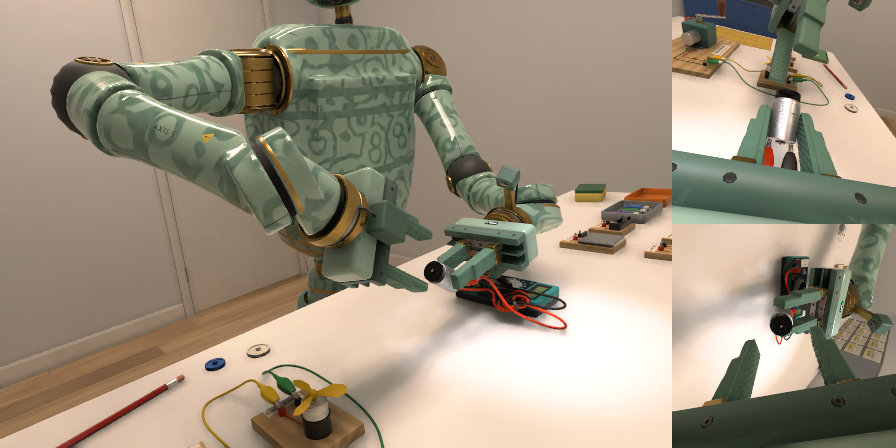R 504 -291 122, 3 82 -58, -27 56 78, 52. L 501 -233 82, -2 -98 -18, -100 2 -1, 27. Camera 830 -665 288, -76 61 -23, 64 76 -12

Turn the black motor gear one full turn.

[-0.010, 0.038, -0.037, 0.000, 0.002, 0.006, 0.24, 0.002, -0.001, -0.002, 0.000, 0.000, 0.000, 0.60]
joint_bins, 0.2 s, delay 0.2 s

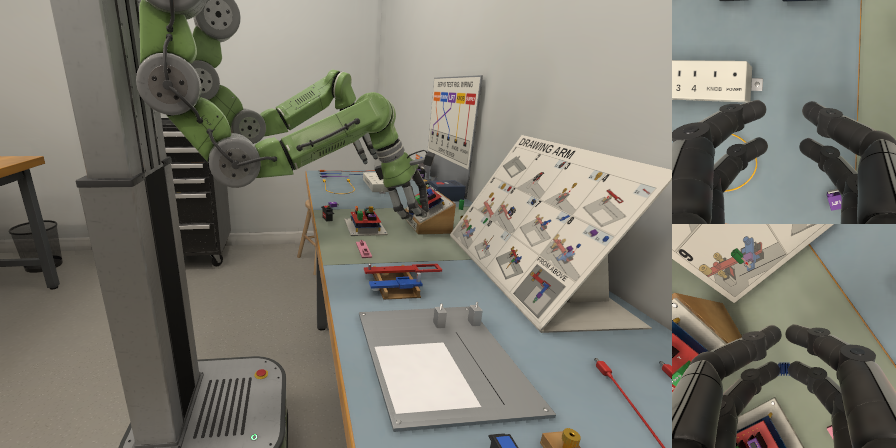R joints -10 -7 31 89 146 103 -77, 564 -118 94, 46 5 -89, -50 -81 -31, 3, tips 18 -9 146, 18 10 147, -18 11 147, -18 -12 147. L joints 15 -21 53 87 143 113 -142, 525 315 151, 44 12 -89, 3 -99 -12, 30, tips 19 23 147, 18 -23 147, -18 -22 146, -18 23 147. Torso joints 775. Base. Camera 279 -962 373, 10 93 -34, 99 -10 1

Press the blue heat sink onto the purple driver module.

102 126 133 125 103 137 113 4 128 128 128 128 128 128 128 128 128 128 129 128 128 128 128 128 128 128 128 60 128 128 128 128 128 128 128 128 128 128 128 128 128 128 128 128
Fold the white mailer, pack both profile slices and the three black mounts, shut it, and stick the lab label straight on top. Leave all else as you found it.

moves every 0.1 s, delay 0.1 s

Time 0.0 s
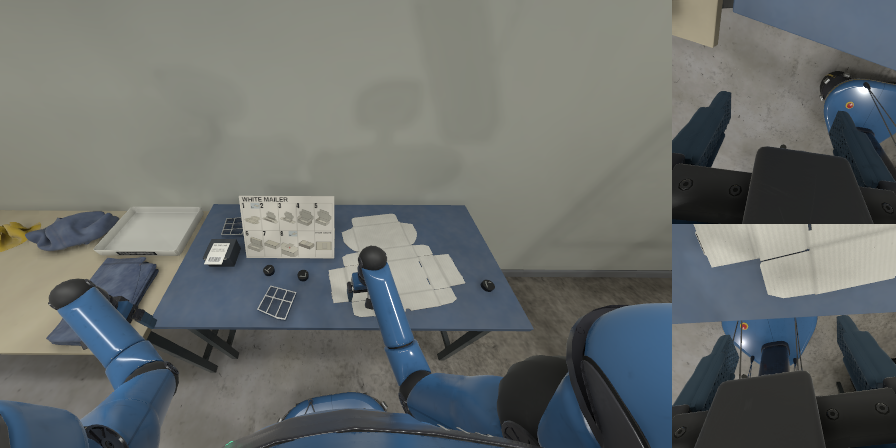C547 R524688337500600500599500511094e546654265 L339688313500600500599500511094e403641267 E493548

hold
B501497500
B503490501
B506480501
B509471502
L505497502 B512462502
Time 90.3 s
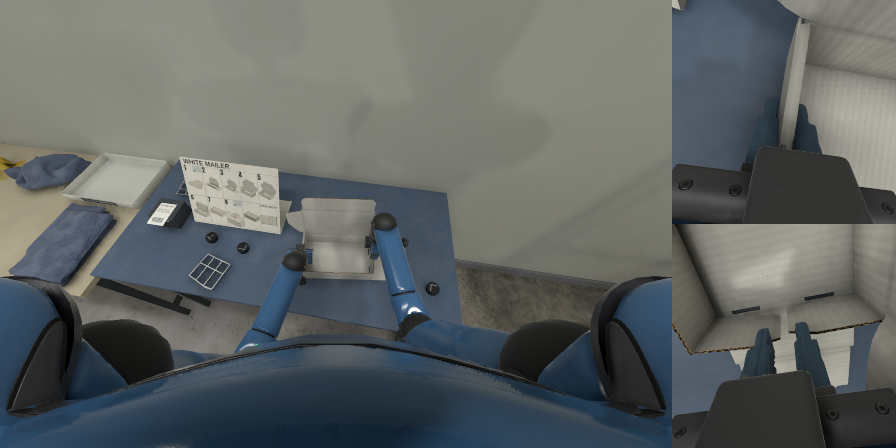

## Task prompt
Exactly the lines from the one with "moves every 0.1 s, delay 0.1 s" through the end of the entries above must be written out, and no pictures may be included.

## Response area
moves every 0.1 s, delay 0.1 s

Time 0.0 s
C547 R524688337500600500599500511094e546654265 L339688313500600500599500511094e403641267 E493548

hold
B501497500
B503490501
B506480501
B509471502
L505497502 B512462502
Time 90.3 s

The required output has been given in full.